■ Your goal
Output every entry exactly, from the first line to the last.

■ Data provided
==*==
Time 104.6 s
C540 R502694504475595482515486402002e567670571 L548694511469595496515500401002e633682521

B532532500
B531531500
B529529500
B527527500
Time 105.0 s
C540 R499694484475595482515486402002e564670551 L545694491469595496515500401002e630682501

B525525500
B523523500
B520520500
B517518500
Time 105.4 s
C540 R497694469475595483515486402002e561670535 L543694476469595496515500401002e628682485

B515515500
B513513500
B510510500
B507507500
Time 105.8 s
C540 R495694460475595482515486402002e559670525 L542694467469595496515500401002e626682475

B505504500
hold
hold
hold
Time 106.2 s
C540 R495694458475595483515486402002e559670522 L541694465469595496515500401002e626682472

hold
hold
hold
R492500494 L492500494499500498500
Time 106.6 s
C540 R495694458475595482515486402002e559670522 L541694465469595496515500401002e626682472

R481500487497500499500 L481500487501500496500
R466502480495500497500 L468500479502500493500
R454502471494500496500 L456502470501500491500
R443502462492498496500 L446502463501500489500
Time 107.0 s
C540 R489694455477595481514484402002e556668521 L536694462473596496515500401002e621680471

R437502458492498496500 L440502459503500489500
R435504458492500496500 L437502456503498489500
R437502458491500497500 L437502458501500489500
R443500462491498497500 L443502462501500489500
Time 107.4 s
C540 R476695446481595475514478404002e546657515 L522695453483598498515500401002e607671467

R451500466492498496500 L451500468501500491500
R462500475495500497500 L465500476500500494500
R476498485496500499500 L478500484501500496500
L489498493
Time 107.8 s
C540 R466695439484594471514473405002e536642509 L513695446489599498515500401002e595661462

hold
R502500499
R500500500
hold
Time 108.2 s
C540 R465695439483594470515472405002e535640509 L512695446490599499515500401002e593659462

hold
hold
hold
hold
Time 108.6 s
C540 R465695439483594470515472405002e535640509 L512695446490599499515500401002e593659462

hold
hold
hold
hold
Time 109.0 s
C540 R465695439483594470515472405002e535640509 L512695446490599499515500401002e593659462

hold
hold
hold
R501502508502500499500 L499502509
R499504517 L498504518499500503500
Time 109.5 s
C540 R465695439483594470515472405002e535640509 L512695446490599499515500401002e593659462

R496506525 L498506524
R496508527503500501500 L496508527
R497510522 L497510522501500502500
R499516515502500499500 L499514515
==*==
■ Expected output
Time 104.6 s
C540 R502694504475595482515486402002e567670571 L548694511469595496515500401002e633682521

B532532500
B531531500
B529529500
B527527500
Time 105.0 s
C540 R499694484475595482515486402002e564670551 L545694491469595496515500401002e630682501

B525525500
B523523500
B520520500
B517518500
Time 105.4 s
C540 R497694469475595483515486402002e561670535 L543694476469595496515500401002e628682485

B515515500
B513513500
B510510500
B507507500
Time 105.8 s
C540 R495694460475595482515486402002e559670525 L542694467469595496515500401002e626682475

B505504500
hold
hold
hold
Time 106.2 s
C540 R495694458475595483515486402002e559670522 L541694465469595496515500401002e626682472

hold
hold
hold
R492500494 L492500494499500498500
Time 106.6 s
C540 R495694458475595482515486402002e559670522 L541694465469595496515500401002e626682472

R481500487497500499500 L481500487501500496500
R466502480495500497500 L468500479502500493500
R454502471494500496500 L456502470501500491500
R443502462492498496500 L446502463501500489500
Time 107.0 s
C540 R489694455477595481514484402002e556668521 L536694462473596496515500401002e621680471

R437502458492498496500 L440502459503500489500
R435504458492500496500 L437502456503498489500
R437502458491500497500 L437502458501500489500
R443500462491498497500 L443502462501500489500
Time 107.4 s
C540 R476695446481595475514478404002e546657515 L522695453483598498515500401002e607671467

R451500466492498496500 L451500468501500491500
R462500475495500497500 L465500476500500494500
R476498485496500499500 L478500484501500496500
L489498493
Time 107.8 s
C540 R466695439484594471514473405002e536642509 L513695446489599498515500401002e595661462

hold
R502500499
R500500500
hold
Time 108.2 s
C540 R465695439483594470515472405002e535640509 L512695446490599499515500401002e593659462

hold
hold
hold
hold
Time 108.6 s
C540 R465695439483594470515472405002e535640509 L512695446490599499515500401002e593659462

hold
hold
hold
hold
Time 109.0 s
C540 R465695439483594470515472405002e535640509 L512695446490599499515500401002e593659462

hold
hold
hold
R501502508502500499500 L499502509
R499504517 L498504518499500503500
Time 109.5 s
C540 R465695439483594470515472405002e535640509 L512695446490599499515500401002e593659462

R496506525 L498506524
R496508527503500501500 L496508527
R497510522 L497510522501500502500
R499516515502500499500 L499514515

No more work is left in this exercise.